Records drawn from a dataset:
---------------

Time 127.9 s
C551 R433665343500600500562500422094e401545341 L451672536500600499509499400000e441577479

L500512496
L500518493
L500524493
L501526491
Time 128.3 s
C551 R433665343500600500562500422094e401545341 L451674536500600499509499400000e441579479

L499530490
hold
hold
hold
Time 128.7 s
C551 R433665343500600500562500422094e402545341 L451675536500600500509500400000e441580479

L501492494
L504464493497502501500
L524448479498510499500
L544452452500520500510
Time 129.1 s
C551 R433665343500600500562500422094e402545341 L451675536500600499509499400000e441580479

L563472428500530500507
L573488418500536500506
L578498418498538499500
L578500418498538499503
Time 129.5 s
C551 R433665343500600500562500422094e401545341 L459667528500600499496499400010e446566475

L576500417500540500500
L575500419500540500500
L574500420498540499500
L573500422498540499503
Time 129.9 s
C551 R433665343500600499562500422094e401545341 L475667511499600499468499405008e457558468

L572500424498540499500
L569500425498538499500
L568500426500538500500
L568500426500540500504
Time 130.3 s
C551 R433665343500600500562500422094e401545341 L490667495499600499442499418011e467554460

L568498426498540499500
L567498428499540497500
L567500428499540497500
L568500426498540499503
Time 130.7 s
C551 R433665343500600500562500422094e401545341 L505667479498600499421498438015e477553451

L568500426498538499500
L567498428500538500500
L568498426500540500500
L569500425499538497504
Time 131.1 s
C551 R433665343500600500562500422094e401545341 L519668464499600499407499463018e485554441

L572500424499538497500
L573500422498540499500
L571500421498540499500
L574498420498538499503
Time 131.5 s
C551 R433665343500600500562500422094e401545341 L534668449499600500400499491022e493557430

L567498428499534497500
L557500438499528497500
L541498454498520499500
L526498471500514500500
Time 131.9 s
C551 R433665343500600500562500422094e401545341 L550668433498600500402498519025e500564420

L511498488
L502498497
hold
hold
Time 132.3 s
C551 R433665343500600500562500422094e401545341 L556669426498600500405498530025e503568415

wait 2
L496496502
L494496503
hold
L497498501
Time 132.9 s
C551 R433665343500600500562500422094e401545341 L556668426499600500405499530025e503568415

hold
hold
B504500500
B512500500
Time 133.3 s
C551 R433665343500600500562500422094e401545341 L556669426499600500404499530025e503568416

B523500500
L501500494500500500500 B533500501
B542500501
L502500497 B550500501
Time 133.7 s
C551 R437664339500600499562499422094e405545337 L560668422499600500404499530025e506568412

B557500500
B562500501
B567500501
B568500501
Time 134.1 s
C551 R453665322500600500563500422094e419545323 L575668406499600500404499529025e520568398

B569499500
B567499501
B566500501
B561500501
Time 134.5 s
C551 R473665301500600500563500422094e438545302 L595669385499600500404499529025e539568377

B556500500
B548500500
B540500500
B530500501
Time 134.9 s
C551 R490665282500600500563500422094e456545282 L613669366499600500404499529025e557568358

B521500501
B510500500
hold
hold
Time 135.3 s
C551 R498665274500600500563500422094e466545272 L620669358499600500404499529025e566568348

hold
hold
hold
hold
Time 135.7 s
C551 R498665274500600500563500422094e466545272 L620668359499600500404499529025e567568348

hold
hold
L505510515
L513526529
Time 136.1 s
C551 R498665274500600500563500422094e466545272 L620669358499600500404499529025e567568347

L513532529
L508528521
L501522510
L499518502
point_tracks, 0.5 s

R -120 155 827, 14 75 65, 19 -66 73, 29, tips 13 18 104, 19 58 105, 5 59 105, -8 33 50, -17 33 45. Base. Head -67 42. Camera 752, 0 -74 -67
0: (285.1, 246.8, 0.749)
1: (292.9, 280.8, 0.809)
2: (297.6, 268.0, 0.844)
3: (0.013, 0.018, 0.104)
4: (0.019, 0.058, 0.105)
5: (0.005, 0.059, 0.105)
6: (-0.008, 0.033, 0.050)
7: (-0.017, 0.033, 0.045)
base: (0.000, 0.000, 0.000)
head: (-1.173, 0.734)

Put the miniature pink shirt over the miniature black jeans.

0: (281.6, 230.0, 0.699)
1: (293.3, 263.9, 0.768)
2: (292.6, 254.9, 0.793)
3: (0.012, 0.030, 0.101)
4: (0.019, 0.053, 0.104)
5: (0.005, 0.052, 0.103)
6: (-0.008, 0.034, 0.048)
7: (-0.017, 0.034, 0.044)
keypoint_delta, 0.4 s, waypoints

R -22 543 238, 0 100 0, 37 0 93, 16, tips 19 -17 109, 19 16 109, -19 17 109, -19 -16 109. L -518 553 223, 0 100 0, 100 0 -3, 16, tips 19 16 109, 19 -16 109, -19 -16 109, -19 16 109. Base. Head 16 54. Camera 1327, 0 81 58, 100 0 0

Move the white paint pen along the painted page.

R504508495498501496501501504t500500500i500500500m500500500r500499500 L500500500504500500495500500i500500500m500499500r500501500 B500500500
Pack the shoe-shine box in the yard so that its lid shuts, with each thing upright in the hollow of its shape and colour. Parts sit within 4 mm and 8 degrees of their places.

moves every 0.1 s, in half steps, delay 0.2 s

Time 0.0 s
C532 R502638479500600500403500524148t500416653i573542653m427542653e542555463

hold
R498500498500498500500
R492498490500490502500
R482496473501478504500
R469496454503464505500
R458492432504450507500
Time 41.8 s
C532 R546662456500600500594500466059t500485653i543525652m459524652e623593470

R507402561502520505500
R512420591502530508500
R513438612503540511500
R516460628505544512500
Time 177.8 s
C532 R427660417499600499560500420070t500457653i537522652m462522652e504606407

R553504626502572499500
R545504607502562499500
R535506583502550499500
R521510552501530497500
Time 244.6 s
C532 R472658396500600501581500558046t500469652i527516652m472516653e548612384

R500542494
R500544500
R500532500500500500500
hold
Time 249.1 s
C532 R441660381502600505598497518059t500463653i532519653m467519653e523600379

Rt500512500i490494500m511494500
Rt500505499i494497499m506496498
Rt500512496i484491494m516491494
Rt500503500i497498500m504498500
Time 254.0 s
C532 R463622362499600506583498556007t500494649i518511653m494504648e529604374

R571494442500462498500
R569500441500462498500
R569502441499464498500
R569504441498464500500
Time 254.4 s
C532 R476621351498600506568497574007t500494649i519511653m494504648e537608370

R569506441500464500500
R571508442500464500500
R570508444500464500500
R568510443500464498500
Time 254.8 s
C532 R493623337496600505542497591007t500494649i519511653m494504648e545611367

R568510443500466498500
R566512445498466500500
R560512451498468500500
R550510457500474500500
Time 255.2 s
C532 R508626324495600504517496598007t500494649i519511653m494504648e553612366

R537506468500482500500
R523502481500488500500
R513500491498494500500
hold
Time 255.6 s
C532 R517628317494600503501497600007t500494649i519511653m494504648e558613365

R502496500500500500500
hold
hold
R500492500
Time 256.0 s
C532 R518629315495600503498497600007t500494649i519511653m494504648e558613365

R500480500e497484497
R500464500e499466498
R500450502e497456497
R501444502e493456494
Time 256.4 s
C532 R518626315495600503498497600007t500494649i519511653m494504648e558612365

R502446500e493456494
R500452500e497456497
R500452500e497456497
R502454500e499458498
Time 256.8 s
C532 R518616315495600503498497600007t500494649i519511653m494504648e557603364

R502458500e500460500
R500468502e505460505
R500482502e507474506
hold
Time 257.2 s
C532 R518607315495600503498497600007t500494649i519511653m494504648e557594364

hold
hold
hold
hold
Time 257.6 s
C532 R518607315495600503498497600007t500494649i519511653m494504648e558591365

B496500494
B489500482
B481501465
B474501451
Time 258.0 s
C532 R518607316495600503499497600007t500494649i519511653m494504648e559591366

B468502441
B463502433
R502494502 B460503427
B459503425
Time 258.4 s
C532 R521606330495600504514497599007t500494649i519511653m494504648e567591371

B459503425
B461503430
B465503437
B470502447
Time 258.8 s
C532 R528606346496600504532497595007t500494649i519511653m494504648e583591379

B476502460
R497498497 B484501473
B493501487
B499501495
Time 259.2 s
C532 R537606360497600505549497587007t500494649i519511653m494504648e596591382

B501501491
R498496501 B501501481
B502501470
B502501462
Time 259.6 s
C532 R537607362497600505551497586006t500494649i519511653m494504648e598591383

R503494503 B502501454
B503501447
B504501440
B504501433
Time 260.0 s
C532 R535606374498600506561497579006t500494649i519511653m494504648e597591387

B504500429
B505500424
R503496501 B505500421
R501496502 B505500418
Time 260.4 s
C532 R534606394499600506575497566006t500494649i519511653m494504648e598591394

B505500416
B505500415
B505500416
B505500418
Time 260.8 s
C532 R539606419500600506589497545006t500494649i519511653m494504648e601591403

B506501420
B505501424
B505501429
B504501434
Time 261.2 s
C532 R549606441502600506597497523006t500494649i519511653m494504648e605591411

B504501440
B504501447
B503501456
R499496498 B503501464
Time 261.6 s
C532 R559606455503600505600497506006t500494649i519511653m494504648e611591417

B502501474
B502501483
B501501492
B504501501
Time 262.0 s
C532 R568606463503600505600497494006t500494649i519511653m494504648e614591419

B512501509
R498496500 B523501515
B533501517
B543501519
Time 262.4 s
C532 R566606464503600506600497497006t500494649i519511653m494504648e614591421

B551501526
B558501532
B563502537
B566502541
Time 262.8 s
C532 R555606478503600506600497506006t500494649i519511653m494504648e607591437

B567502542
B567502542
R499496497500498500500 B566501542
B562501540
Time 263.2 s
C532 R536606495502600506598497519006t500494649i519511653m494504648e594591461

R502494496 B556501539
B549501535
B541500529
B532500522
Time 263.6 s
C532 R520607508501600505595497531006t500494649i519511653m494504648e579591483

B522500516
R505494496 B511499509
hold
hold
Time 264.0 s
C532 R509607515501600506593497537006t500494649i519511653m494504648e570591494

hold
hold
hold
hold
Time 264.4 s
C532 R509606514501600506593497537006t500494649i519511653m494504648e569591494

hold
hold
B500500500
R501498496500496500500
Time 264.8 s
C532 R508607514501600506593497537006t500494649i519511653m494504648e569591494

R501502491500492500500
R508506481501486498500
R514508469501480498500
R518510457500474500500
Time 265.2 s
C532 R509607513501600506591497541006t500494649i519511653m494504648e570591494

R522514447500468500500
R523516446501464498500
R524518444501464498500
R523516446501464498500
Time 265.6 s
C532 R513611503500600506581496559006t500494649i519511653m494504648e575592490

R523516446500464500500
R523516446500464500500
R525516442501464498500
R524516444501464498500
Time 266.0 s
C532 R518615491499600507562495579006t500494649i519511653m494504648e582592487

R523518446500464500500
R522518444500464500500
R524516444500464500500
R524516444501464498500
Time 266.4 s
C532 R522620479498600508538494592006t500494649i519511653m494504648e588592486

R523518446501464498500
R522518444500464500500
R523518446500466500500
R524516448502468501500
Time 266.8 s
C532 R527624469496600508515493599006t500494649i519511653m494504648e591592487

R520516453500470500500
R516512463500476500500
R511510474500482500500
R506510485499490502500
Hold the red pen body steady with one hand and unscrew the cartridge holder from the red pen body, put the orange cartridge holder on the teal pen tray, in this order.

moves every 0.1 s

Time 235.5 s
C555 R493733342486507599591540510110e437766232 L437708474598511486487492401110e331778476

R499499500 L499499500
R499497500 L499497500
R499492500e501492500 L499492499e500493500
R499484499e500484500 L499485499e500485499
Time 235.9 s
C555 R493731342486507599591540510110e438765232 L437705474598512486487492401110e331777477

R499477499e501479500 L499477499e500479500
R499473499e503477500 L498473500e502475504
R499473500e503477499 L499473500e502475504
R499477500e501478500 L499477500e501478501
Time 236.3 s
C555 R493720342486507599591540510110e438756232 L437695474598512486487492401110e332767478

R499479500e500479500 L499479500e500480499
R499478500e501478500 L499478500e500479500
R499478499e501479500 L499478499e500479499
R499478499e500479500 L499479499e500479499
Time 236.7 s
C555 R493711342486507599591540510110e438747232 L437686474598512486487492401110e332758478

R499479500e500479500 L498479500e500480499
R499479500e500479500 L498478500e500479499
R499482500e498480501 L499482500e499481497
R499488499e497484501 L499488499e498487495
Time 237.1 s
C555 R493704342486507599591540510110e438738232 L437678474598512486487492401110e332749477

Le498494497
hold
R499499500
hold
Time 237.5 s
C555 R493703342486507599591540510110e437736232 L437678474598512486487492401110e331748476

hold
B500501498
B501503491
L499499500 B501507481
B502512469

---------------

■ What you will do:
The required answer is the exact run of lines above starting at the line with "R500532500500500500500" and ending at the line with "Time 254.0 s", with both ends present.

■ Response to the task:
R500532500500500500500
hold
Time 249.1 s
C532 R441660381502600505598497518059t500463653i532519653m467519653e523600379

Rt500512500i490494500m511494500
Rt500505499i494497499m506496498
Rt500512496i484491494m516491494
Rt500503500i497498500m504498500
Time 254.0 s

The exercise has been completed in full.